Author: Valeria Grosu
Moldova as a country, territory or political entity has undergone great changes in the past few centuries and has a long history of foreign domination; indeed, questions of territory and cultural identity have been at the core of its development as an independent Republic.
At the dawn of the 19th century, Moldova was a province of Romania. In 1812, it was annexed by Tsarist Russia until 1917, when Moldova first declared itself a Democratic Republic. This political status was short lived as the parliament (Sfatul Å¢Äƒrii, - the National Council) voted for unification with Romania just 4 months later - resulting in a 22-year period when the Moldovan language and culture became increasingly more Romanian and Western-oriented. In 1940, Soviet forces reoccupied the Region. Moldova remained part of the USSR until the collapse of Communism in the early 1990s.
As in other USSR Republics or Eastern European countries, cultural policy was a propaganda tool of the Central Committee of the Communist Party of Moldova.
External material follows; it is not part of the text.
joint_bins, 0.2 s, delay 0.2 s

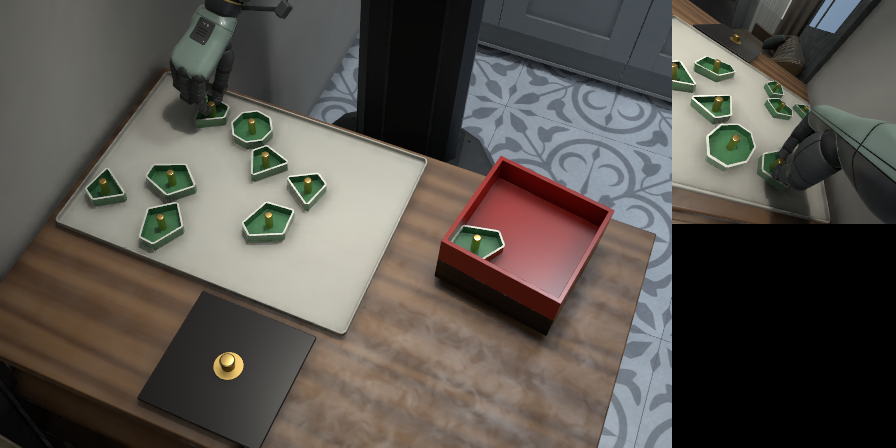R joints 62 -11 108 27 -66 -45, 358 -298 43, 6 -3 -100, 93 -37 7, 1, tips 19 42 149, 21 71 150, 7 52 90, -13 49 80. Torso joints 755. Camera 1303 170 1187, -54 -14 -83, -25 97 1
The Ministry of Culture and several arts associations were, therefore, obliged to conform to the Party's ideology and to ensure that cultural policy and activities were carried out according to the Central Committee's instructions.
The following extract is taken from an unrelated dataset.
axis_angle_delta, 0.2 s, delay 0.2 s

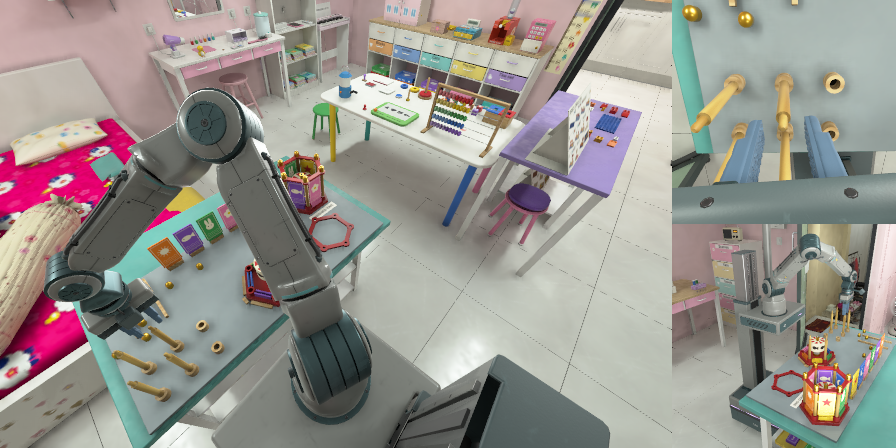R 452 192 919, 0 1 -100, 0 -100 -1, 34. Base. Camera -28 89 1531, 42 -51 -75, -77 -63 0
Writers, artists and the cultural elite were also engaged as propaganda agents. The Committee granted them certain benefits and privileges in return for their efforts to consolidate the ideology of the system in a "credible and accessible" manner (Lenin's slogan "art belongs to the people"). The totalitarian state controlled the process of creativity by valuing and rewarding works of "socialist realism" and rejecting a diversity of artistic approaches.
Arts associations were originally set up to monitor and promote artistic uniformity. As they became increasingly disparate and the composition of their membership was questioned, authorities set up three state Committees - for Publishing, Press and Radio-Television - to strictly monitor and censor the ideological content of literary and artistic works. They were also given the task of suppressing any expressions of affiliation to the Romanian language or culture. During the 47 years of Soviet occupation, Moldova was denied the right to their centuries-old common language, history and culture based on ancient, classical and contemporary Romanian traditions. The result was the disappearance of a distinct national culture during the period of Soviet Moldova. This fuelled a resistance and opposition to the ruling regime.
On 27 August 1991 the Republic of Moldova was declared an independent country. This historical event was precipitated by civil war. Public demands were made for official recognition of the Moldovan-Romanian linguistic identity, a return to the Latin alphabet, and the re-establishment of Romanian as the official language.
During the years 1991-2006, the main objectives of Moldovan cultural policies were:
The most visible signs of change during this transition period were the freedom of speech, elimination of ideological censorship and development of legislation which has been modified to correspond with the rest of Europe. There are a large number of "good intentioned laws" in the Republic of Moldova, which have not yet been implemented or made viable on a practical level. Shallow reforms (too often understood as a simple reduction of funding) and the lack of a comprehensive cultural policy have also suspended the full implementation of cultural policy objectives.
During the communist governance, between 2001 - 2009, the results (performances) achieved with such a great effort were ruined one after another. Culture became again the most marginalised sphere, and all previously initiated projects degenerated into actions with a pronounced communist ideology.
The decentralisation process was suspended. The criterion of professionalism was replaced with the degree of servitude to power. Dozens of monuments and books were manufactured and published, with no historical or literary value, except for the glorification of the communist past.
The new ruling government, established in 2009, is a coalition of four parties with different social and cultural platforms. It was known from the beginning that this government is a transitional one, and will exist no longer than a year. Thus, the new ministries have not designed policies for the long or medium term.
Their only target was reanimating the country from the economic collapse and reinstating human rights and liberties, and the supremacy of the law.
From the cultural perspective, two new television stations appeared and a significant number of cultural events took place, which shows a great openness of the Moldovan culture toward the cultures of the world.
The 29 November 2010 was the day of the new parliamentary elections. These elections were particularly important, because they determined the path Moldova was to follow in the future.
However, the elections did not have the expected results. Although the governing coalition remained in power, the dissensions within the coalition have deepened, generating a prolonged political crisis. And, consequently, the announced reforms have been postponed, especially those in the field of justice, which are absolutely necessary for the future of Moldova.